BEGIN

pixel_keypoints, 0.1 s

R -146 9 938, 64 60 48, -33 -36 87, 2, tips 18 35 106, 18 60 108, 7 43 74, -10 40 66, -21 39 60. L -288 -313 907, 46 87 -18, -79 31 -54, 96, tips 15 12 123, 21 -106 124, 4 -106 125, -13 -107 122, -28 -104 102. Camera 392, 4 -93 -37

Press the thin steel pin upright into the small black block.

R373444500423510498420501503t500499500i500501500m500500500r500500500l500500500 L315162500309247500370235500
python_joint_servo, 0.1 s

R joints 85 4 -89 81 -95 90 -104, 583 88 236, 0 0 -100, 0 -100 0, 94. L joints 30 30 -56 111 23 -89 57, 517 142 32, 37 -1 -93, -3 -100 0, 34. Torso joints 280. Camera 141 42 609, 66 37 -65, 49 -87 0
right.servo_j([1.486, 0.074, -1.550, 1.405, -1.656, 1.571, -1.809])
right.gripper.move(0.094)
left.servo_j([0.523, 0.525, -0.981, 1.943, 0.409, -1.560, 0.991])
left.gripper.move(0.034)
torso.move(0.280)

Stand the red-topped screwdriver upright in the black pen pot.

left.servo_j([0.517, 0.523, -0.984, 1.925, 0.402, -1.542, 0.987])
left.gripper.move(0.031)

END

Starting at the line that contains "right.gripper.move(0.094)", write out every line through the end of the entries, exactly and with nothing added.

right.gripper.move(0.094)
left.servo_j([0.523, 0.525, -0.981, 1.943, 0.409, -1.560, 0.991])
left.gripper.move(0.034)
torso.move(0.280)

Stand the red-topped screwdriver upright in the black pen pot.

left.servo_j([0.517, 0.523, -0.984, 1.925, 0.402, -1.542, 0.987])
left.gripper.move(0.031)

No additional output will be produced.